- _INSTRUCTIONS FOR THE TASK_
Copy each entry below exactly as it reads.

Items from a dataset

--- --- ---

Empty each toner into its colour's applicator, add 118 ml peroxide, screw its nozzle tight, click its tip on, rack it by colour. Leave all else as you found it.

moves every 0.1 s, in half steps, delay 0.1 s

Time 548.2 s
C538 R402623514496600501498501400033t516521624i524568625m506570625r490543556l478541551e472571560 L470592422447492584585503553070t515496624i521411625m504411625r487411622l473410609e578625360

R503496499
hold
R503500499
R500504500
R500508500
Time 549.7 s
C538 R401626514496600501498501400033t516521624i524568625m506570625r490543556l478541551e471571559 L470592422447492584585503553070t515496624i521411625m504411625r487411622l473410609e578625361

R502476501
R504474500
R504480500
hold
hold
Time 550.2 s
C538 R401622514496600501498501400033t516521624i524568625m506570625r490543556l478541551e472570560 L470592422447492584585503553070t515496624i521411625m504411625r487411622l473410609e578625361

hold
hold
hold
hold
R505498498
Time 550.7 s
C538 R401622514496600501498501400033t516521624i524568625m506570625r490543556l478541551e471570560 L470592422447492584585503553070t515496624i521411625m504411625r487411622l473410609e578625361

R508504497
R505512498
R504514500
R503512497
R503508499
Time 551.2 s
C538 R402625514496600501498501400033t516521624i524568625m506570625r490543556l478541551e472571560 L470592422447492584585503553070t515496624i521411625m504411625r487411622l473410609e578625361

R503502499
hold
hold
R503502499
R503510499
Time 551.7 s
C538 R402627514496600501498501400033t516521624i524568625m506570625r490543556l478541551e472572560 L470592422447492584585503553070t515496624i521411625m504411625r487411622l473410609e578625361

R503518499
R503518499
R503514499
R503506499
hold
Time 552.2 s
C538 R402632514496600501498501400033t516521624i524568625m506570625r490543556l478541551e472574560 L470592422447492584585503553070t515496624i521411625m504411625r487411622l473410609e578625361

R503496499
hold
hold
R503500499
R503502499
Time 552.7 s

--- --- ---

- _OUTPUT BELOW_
Empty each toner into its colour's applicator, add 118 ml peroxide, screw its nozzle tight, click its tip on, rack it by colour. Leave all else as you found it.

moves every 0.1 s, in half steps, delay 0.1 s

Time 548.2 s
C538 R402623514496600501498501400033t516521624i524568625m506570625r490543556l478541551e472571560 L470592422447492584585503553070t515496624i521411625m504411625r487411622l473410609e578625360

R503496499
hold
R503500499
R500504500
R500508500
Time 549.7 s
C538 R401626514496600501498501400033t516521624i524568625m506570625r490543556l478541551e471571559 L470592422447492584585503553070t515496624i521411625m504411625r487411622l473410609e578625361

R502476501
R504474500
R504480500
hold
hold
Time 550.2 s
C538 R401622514496600501498501400033t516521624i524568625m506570625r490543556l478541551e472570560 L470592422447492584585503553070t515496624i521411625m504411625r487411622l473410609e578625361

hold
hold
hold
hold
R505498498
Time 550.7 s
C538 R401622514496600501498501400033t516521624i524568625m506570625r490543556l478541551e471570560 L470592422447492584585503553070t515496624i521411625m504411625r487411622l473410609e578625361

R508504497
R505512498
R504514500
R503512497
R503508499
Time 551.2 s
C538 R402625514496600501498501400033t516521624i524568625m506570625r490543556l478541551e472571560 L470592422447492584585503553070t515496624i521411625m504411625r487411622l473410609e578625361

R503502499
hold
hold
R503502499
R503510499
Time 551.7 s
C538 R402627514496600501498501400033t516521624i524568625m506570625r490543556l478541551e472572560 L470592422447492584585503553070t515496624i521411625m504411625r487411622l473410609e578625361

R503518499
R503518499
R503514499
R503506499
hold
Time 552.2 s
C538 R402632514496600501498501400033t516521624i524568625m506570625r490543556l478541551e472574560 L470592422447492584585503553070t515496624i521411625m504411625r487411622l473410609e578625361

R503496499
hold
hold
R503500499
R503502499
Time 552.7 s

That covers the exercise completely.